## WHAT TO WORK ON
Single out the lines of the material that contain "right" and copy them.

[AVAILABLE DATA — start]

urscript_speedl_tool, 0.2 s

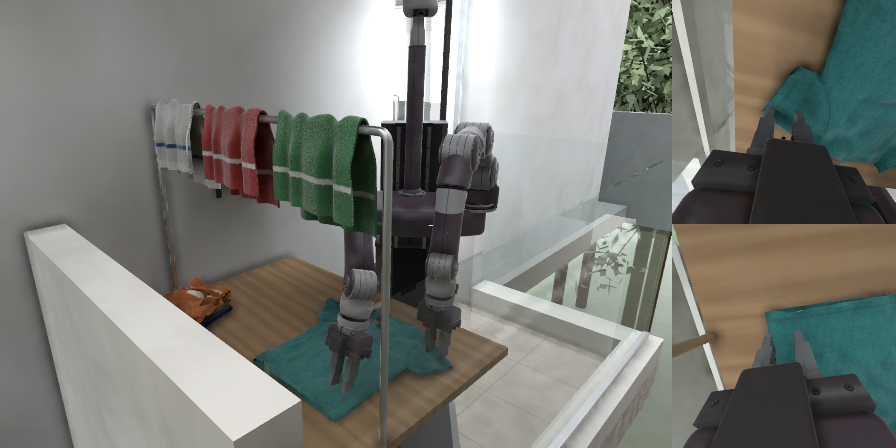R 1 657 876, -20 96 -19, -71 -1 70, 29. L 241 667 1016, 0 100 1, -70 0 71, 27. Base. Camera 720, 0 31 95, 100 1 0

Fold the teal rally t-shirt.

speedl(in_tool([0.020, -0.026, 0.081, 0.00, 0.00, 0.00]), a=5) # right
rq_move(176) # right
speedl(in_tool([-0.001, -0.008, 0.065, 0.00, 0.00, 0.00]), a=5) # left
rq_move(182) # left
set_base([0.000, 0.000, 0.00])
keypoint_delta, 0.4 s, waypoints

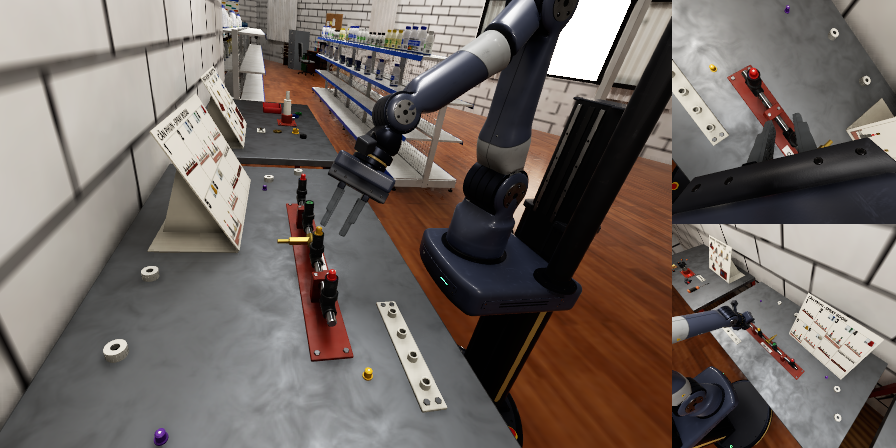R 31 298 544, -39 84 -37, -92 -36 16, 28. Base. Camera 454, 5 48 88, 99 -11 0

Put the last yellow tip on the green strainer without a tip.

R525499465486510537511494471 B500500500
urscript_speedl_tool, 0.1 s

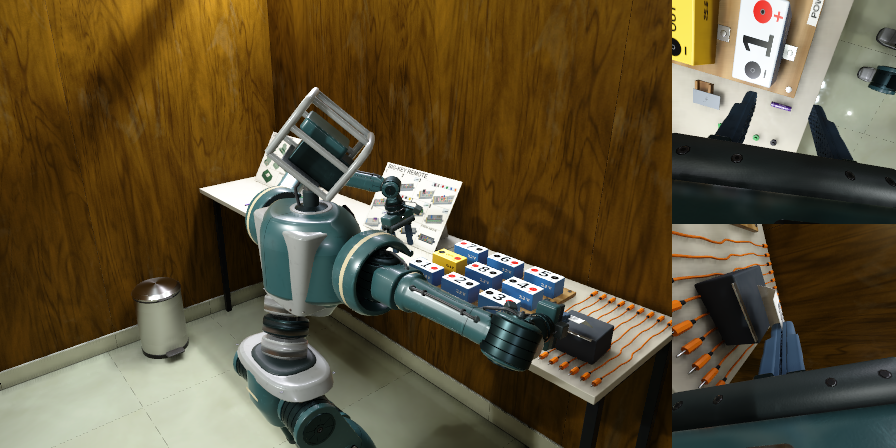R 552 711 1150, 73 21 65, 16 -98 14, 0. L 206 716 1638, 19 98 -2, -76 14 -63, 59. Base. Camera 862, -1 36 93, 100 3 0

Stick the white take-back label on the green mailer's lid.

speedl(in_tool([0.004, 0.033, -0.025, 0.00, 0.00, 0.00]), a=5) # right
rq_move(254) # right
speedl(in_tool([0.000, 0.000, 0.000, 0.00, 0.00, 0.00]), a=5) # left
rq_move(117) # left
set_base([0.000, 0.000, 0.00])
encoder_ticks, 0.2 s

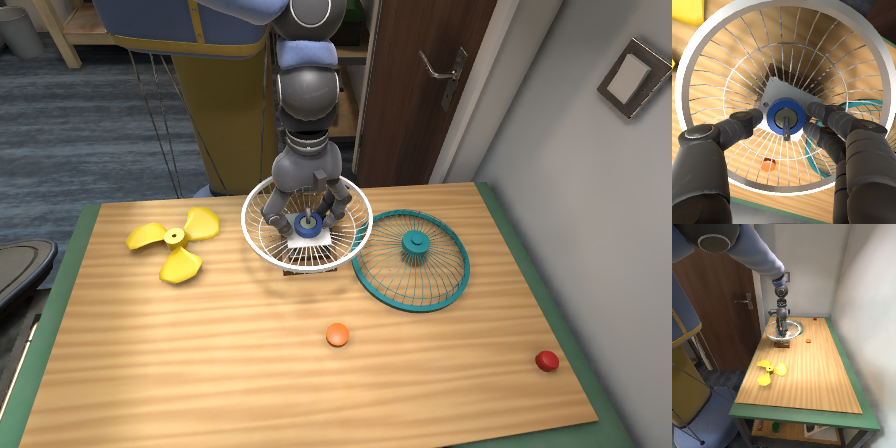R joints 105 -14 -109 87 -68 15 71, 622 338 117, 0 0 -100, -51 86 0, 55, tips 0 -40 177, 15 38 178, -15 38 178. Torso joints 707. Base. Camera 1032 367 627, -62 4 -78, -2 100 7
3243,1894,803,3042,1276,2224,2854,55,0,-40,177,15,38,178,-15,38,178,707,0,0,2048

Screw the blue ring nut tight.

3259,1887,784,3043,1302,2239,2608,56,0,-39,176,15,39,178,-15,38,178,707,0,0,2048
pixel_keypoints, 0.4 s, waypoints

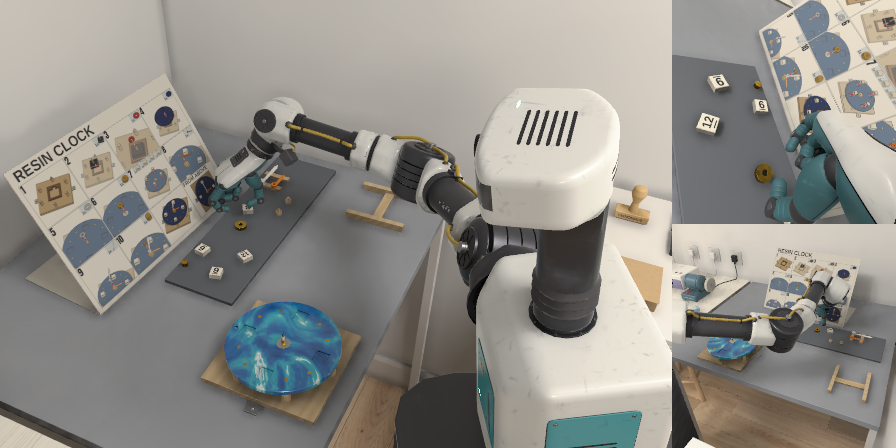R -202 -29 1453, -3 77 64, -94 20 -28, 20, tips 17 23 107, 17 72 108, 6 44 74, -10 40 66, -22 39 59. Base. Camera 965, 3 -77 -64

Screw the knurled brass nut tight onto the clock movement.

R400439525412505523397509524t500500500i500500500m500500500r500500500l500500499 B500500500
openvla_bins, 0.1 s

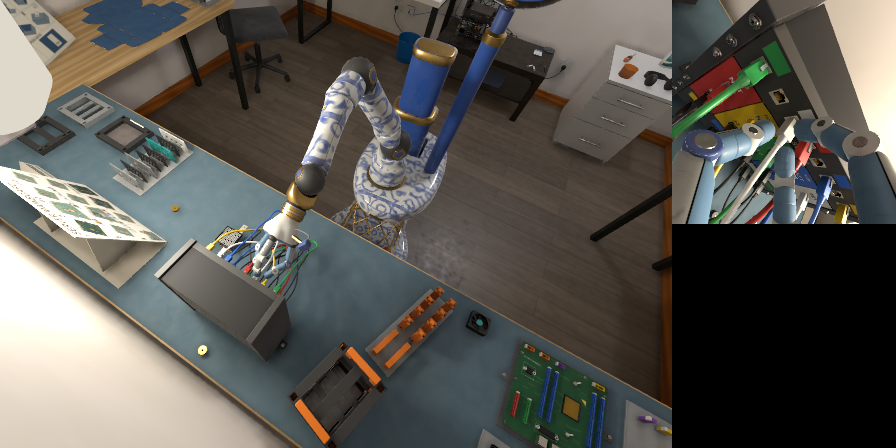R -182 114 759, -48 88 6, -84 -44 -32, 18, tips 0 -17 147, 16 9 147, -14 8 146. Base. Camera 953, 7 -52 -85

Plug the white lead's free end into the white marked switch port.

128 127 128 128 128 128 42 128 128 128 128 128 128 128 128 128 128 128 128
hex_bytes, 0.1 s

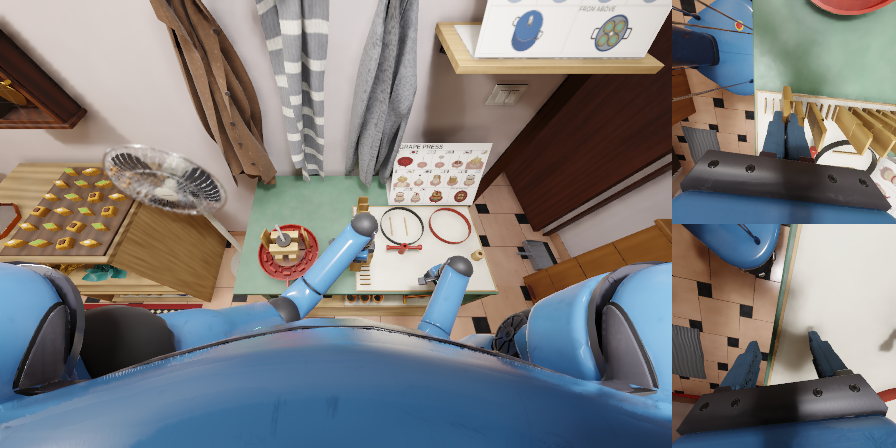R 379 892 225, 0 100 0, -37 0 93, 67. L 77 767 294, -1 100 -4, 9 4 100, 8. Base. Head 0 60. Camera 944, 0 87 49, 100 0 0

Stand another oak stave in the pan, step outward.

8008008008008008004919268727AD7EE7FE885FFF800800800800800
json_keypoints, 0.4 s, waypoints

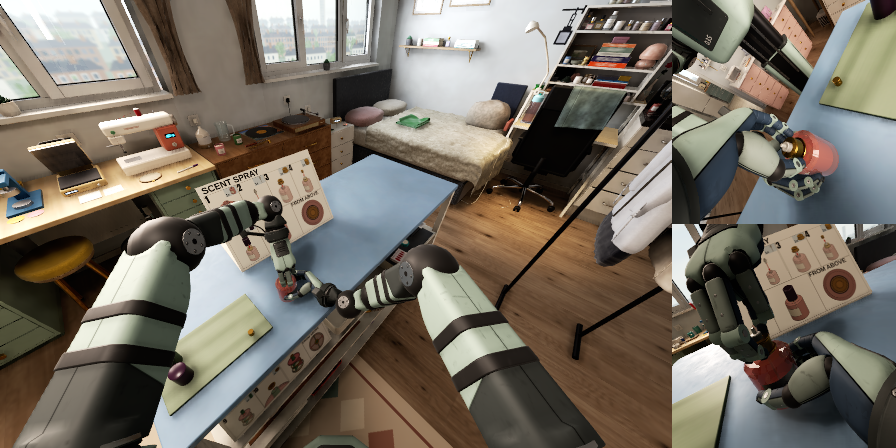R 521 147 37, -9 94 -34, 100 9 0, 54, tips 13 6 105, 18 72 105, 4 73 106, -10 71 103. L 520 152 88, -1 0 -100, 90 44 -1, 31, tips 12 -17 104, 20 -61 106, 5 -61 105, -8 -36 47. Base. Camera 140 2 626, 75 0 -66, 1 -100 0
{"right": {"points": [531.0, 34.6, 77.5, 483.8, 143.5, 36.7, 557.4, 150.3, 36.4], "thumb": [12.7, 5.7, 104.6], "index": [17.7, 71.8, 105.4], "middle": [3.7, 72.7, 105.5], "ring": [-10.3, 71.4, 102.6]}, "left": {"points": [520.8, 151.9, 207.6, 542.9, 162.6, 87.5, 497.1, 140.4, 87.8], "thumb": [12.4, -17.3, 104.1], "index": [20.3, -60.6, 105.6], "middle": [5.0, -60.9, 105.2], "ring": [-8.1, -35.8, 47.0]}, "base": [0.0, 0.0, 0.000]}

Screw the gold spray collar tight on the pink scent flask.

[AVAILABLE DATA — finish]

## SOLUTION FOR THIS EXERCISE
speedl(in_tool([0.020, -0.026, 0.081, 0.00, 0.00, 0.00]), a=5) # right
rq_move(176) # right
speedl(in_tool([0.004, 0.033, -0.025, 0.00, 0.00, 0.00]), a=5) # right
rq_move(254) # right
{"right": {"points": [531.0, 34.6, 77.5, 483.8, 143.5, 36.7, 557.4, 150.3, 36.4], "thumb": [12.7, 5.7, 104.6], "index": [17.7, 71.8, 105.4], "middle": [3.7, 72.7, 105.5], "ring": [-10.3, 71.4, 102.6]}, "left": {"points": [520.8, 151.9, 207.6, 542.9, 162.6, 87.5, 497.1, 140.4, 87.8], "thumb": [12.4, -17.3, 104.1], "index": [20.3, -60.6, 105.6], "middle": [5.0, -60.9, 105.2], "ring": [-8.1, -35.8, 47.0]}, "base": [0.0, 0.0, 0.000]}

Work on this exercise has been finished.